Several studies support the effect of cholinergic potentiation utilizing the AchEI donepezil in perceptual learning10,12,13,14, suggesting that ACh regulates neuroplasticity by targeting the responses of neurons to relevant stimuli54. Cholinesterase inhibitor treatment and the resulting increase in ACh promotes cognitive functions such as memory and attention in normal adults55, while reduction of cholinergic transmission can prevent experience-dependent changes in fMRI56. These results suggest that the cognitive improvements associated with cholinergic enhancement may stem from an augmented capacity and plasticity to learn new information.
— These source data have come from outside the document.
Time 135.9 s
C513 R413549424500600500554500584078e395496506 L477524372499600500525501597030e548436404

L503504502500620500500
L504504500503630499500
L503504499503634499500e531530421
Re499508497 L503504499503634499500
Rokem and Silver also demonstrated that the beneficial effects on perceptual learning with cholinergic enhancement using donepezil were long lasting and maintained when subjects were tested 5–15 months after training and drug administration were stopped12. Identifying the mechanisms of perceptual learning may be of useful importance for the treatment of visual disorders such as amblyopia57,58. A pilot study investigated the effect of donepezil on perceptual learning in adults with amblyopia59. Nine adult amblyopic patients were trained on low-contrast single-letter identification while treated with 5 mg of daily donepezil for 2 weeks. Although subjects improved with treatment, the improvements were no greater than what was reported by the same authors in six adult amblyopia patients trained on the identical task without the use of donepezil60. Still, the two studies are not directly comparable due to small sample sizes and possible confounding factors involving non-randomization and how similarly matched the groups were between the two studies. The lower dosage (5 mg) and shorter treatment time (2 weeks) of donepezil used in the study may have an impact on results. Our study utilized a dose-escalation schedule, and all participants required an increase in their donepezil dose. Of the 5 adult patients in our study, 3 subjects required a dose escalation to 7.5 mg and 2 subjects to 10 mg. The treatment duration for our study was much longer than in previous studies. Subjects improved an average of 0.63 lines during weeks 0–4, 0 lines during weeks 4–8, and 0.58 lines during weeks 8–12 of treatment.

The results of this study suggest that amblyopic eye visual acuity can improve over time with donepezil treatment, and that those gains, while limited to 1.2 lines on average (3.0 lines maximum), are stable after cessation of treatment. Strengths of the present study include a lead-in, 12 weeks of treatment, and wash-out design to include only residual amblyopia and assess durability of gains. Limitations include a small sample size and lack of a placebo-control group. A randomized, controlled trial is needed to determine the efficacy of donepezil as a potential treatment for residual amblyopia. The promising results in the present study support the concept that the critical period of visual cortical plasticity can be pharmacologically manipulated in visually mature humans to treat amblyopia.